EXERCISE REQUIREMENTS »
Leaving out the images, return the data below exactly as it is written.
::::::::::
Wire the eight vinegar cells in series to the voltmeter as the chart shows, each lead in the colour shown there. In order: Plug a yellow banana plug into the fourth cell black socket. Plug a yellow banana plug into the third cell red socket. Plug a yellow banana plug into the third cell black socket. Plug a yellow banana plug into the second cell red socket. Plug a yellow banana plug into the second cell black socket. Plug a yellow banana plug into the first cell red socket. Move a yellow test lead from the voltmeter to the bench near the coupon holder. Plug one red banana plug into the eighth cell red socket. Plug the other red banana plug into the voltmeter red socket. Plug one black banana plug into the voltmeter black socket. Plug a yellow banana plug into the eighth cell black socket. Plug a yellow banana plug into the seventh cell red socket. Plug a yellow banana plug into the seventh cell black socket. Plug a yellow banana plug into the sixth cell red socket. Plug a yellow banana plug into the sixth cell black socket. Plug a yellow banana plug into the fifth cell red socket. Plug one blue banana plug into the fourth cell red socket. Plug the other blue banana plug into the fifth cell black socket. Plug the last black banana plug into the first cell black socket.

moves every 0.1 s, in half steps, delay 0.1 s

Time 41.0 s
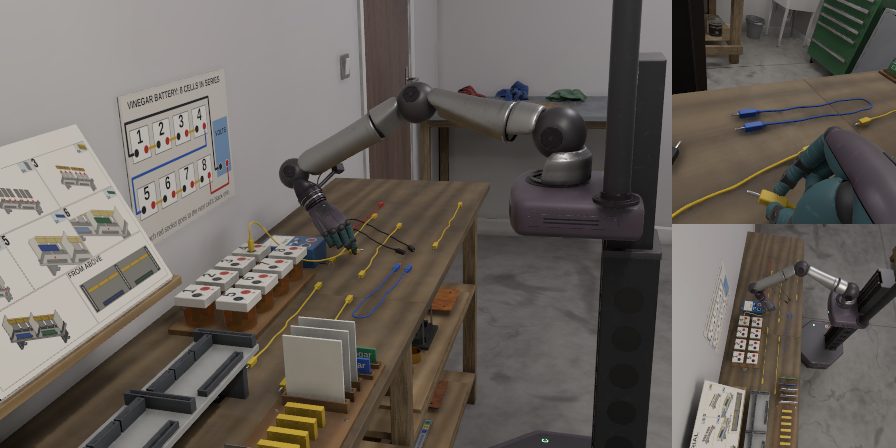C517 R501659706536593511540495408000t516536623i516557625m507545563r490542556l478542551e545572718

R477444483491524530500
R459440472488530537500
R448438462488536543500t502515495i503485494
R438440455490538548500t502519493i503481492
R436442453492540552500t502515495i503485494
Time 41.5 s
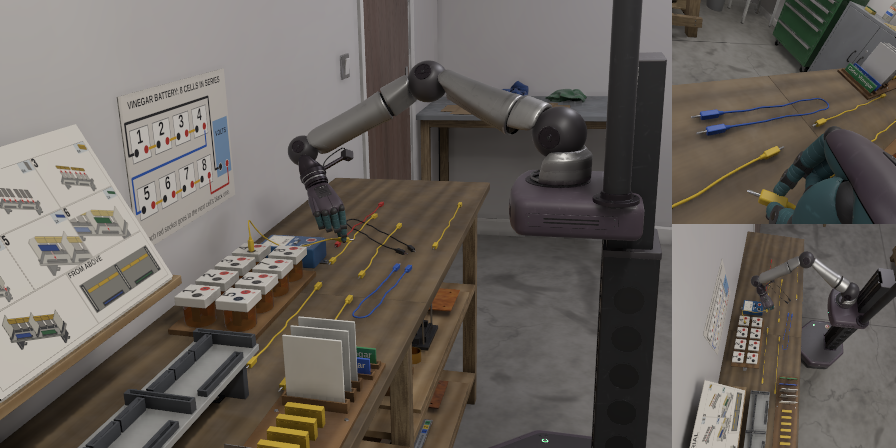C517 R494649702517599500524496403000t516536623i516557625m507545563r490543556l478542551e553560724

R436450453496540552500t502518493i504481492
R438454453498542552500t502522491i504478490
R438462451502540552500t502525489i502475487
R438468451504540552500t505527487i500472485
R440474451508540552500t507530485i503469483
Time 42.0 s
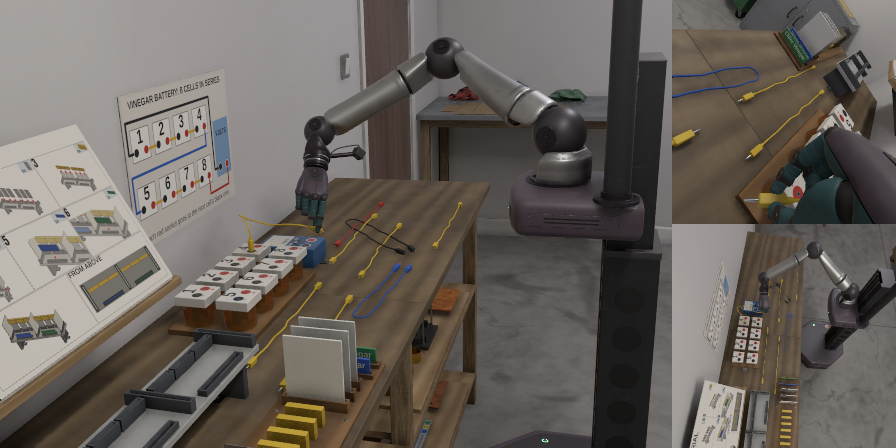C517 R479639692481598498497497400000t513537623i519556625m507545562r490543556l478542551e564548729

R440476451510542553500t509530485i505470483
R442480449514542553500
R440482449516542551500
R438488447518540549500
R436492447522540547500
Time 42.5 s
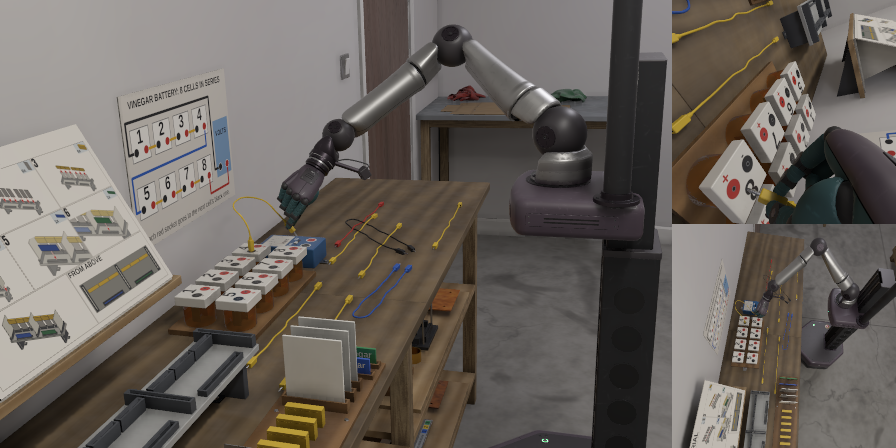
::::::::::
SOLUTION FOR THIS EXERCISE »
Wire the eight vinegar cells in series to the voltmeter as the chart shows, each lead in the colour shown there. In order: Plug a yellow banana plug into the fourth cell black socket. Plug a yellow banana plug into the third cell red socket. Plug a yellow banana plug into the third cell black socket. Plug a yellow banana plug into the second cell red socket. Plug a yellow banana plug into the second cell black socket. Plug a yellow banana plug into the first cell red socket. Move a yellow test lead from the voltmeter to the bench near the coupon holder. Plug one red banana plug into the eighth cell red socket. Plug the other red banana plug into the voltmeter red socket. Plug one black banana plug into the voltmeter black socket. Plug a yellow banana plug into the eighth cell black socket. Plug a yellow banana plug into the seventh cell red socket. Plug a yellow banana plug into the seventh cell black socket. Plug a yellow banana plug into the sixth cell red socket. Plug a yellow banana plug into the sixth cell black socket. Plug a yellow banana plug into the fifth cell red socket. Plug one blue banana plug into the fourth cell red socket. Plug the other blue banana plug into the fifth cell black socket. Plug the last black banana plug into the first cell black socket.

moves every 0.1 s, in half steps, delay 0.1 s

Time 41.0 s
C517 R501659706536593511540495408000t516536623i516557625m507545563r490542556l478542551e545572718

R477444483491524530500
R459440472488530537500
R448438462488536543500t502515495i503485494
R438440455490538548500t502519493i503481492
R436442453492540552500t502515495i503485494
Time 41.5 s
C517 R494649702517599500524496403000t516536623i516557625m507545563r490543556l478542551e553560724

R436450453496540552500t502518493i504481492
R438454453498542552500t502522491i504478490
R438462451502540552500t502525489i502475487
R438468451504540552500t505527487i500472485
R440474451508540552500t507530485i503469483
Time 42.0 s
C517 R479639692481598498497497400000t513537623i519556625m507545562r490543556l478542551e564548729

R440476451510542553500t509530485i505470483
R442480449514542553500
R440482449516542551500
R438488447518540549500
R436492447522540547500
Time 42.5 s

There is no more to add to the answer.